她和组织像是两个糟糕的存在,都没什么用,都没什么希望。
“我想去巴黎。”她忽而开口。
“什么?你要去巴黎做什么?”布鲁克捏了捏报纸,翻了页。
“无所谓,”苏珊娜眼神躲闪摊了摊手,“不是巴黎也可以,我的意思是我想换个地方工作,哪怕是巴黎那样更加危险的地方。”
“如果你真的很想走,我会替你向上级汇报,但在这之前你不能轻举妄动。”
“需要很久吗?”她吸了口烟,看向布鲁克。
“不知道,至少等个几天吧。你知道的,我得向梅拉汇报,而梅拉需要再向诺斯以外的上级组织汇报请示。”

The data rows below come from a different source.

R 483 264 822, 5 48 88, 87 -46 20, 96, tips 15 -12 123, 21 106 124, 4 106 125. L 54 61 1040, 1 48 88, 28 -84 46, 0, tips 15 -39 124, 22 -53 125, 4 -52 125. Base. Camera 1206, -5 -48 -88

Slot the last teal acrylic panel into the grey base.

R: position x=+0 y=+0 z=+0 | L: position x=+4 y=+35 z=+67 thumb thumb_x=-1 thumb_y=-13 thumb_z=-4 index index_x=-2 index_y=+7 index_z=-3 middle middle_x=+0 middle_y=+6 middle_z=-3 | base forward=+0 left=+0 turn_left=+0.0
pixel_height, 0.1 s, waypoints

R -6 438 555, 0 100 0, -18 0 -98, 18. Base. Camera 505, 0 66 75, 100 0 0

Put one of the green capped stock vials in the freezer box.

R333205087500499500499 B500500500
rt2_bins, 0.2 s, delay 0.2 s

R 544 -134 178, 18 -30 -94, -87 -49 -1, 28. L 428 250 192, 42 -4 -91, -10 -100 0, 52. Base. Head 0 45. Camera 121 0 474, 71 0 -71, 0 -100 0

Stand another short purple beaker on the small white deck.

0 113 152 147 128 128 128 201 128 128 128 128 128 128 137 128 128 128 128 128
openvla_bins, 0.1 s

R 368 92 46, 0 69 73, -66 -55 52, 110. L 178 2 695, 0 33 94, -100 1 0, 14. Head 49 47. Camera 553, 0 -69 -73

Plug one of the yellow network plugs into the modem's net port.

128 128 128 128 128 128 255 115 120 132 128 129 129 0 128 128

而要让梅拉出城,离开诺斯,苏珊娜必须把她偷来的通行证交出来。
何必那么麻烦?
苏珊娜吸了吸鼻子,继续吸着烟,“那个通行证的任务,我一张也没有拿到。”
“哦......”布鲁克瞥了她一眼。
“对不起。”她又不咸不淡的补了一句。
布鲁克简单交代了下梅拉传递的其他信息,无非就是多观测观测敌人的军事和政策行动,无论大小,边边角角也可以。

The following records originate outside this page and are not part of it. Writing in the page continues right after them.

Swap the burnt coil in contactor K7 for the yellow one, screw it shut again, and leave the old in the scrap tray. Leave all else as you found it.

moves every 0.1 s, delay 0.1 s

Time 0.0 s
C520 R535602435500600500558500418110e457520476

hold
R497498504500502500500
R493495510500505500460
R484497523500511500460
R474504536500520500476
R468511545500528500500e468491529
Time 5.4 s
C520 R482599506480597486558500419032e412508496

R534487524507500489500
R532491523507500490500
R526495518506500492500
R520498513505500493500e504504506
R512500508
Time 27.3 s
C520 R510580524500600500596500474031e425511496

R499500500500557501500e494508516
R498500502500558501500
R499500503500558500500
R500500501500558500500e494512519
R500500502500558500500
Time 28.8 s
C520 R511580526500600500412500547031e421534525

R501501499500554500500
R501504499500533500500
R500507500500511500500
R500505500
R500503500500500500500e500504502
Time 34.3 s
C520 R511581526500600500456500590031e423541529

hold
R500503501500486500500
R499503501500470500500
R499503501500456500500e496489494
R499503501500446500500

“发生什么了苏珊娜?”他偷偷看着旁侧这个翘着二郎腿,眼神落寞又冷酷的吸着烟的女青年,“你到底为什么想离开?”
“因为......”
因为她沦为恶魔的性奴了。因为她受不了了,因为她现在回忆起来他和她的每一次都恶心的想吐。
“没什么,就是感觉自己很没用,也没有为了组织和国家做什么有用的事情。”她掐灭了烟头,站起来整理了下大衣,“没什么事我要走了。”
“你知道没有通行证,梅拉和其他两个同事可能会死吗。”
“知道。”她假惺惺叹了口气,“再见。”
......
下午,苏珊娜回到了威尔海姆的办公室。
他今天很烦躁。
“坐桌子上去。”
苏珊娜闻言,马上走到他黑金色的办公桌旁,挪着屁股坐了上去。
他见她今日倒是乖乖听话,眉头舒展了一点。
“把腿打开。”威尔海姆摘掉帽子丢在沙发上,转身解开厚重的军事长外套。苏珊娜没有迟疑,打开了双腿,因为是包臀裙,所以黑色的内裤很容易的露出来了。

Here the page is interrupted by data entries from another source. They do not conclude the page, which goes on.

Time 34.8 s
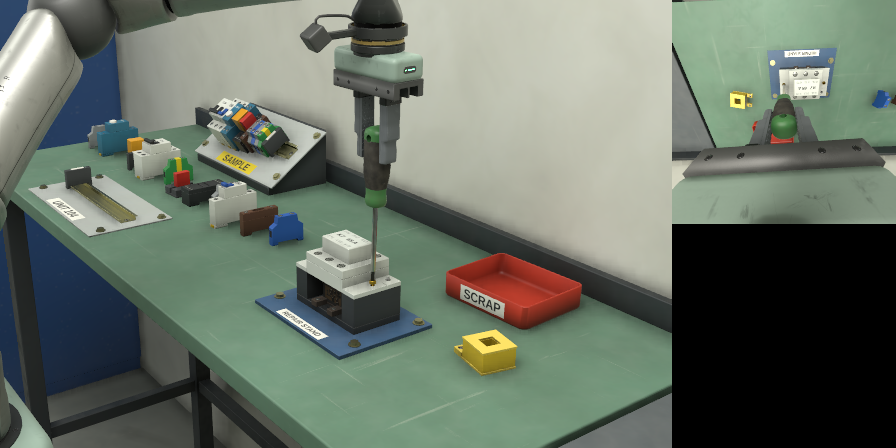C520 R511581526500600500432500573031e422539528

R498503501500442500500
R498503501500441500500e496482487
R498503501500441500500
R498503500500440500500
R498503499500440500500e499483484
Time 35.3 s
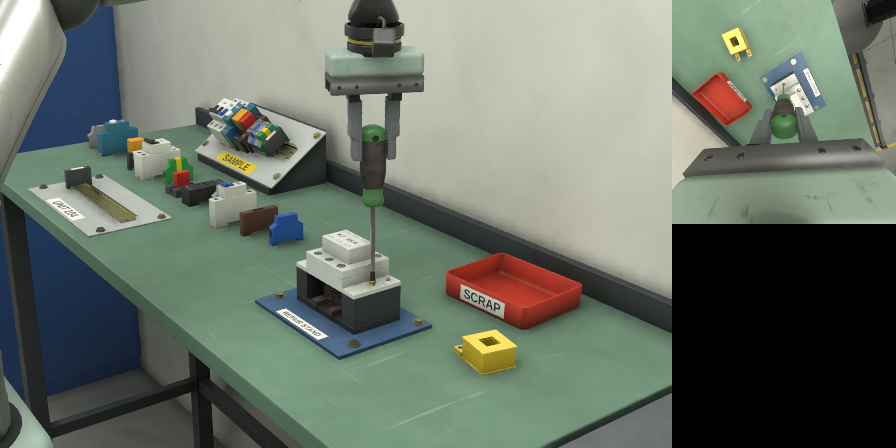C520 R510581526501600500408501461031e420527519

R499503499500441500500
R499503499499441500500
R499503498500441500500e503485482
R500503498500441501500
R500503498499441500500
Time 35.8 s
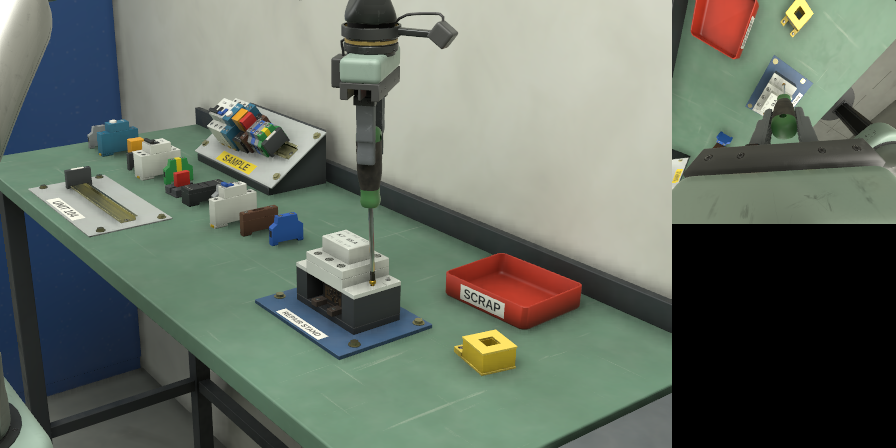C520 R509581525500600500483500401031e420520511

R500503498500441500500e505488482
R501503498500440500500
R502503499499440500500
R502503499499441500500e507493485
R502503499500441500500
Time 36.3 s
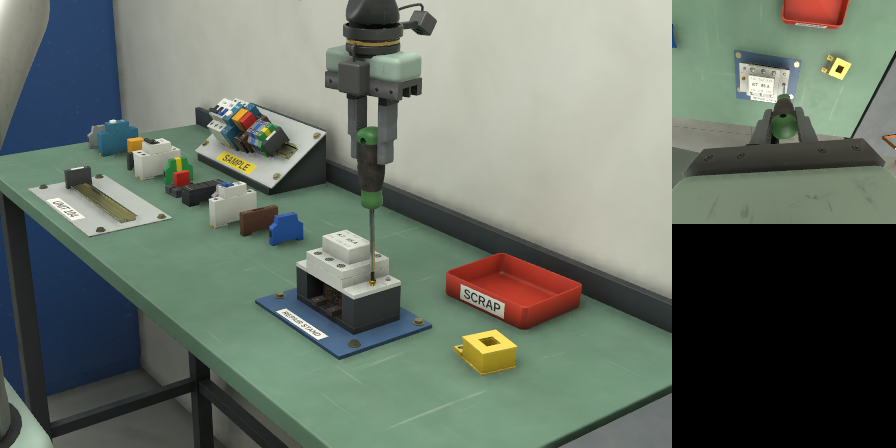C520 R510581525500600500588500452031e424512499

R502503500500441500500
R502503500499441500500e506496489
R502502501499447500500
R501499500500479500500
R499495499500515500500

他脱好了外套,又开始扯领带,最后却独留了那一双黑皮手套。
“再开。”他冷静的瞟了她一眼,随后坐在了面对着办公桌的双人沙发上。
她照做了,甚至还屈辱的带着温柔的浅笑。
“裤内脱了。”
她现在终于知道威尔海姆钟爱这套黑色蕾丝裙的方便了。
她照做了,将它丢在地上。
打开的双腿,暴露的隐私。
“用手。”他说,然后靠在沙发背上翘着二郎腿一副看好戏的样子。
苏珊娜一愣。
但她还是略带迟疑的将纤细的手指伸了出来,放在了裙子里。
“开始动吧。”他催促。
两根僵硬的手指,僵硬的磨来磨去。她甚至感觉到由脖颈开始向上一片热潮,她知道她这是脸红了。这种情况下,一个男人不仅看着你的脸,还看着你的私体,心里再冷静也会受不了吧!
她身体有些僵硬,心脏快速的跳着,除了紧张以外没有任何感觉。
“不会吗?”他有些不悦,放下交叠的双腿,他从沙发忽的上站起来。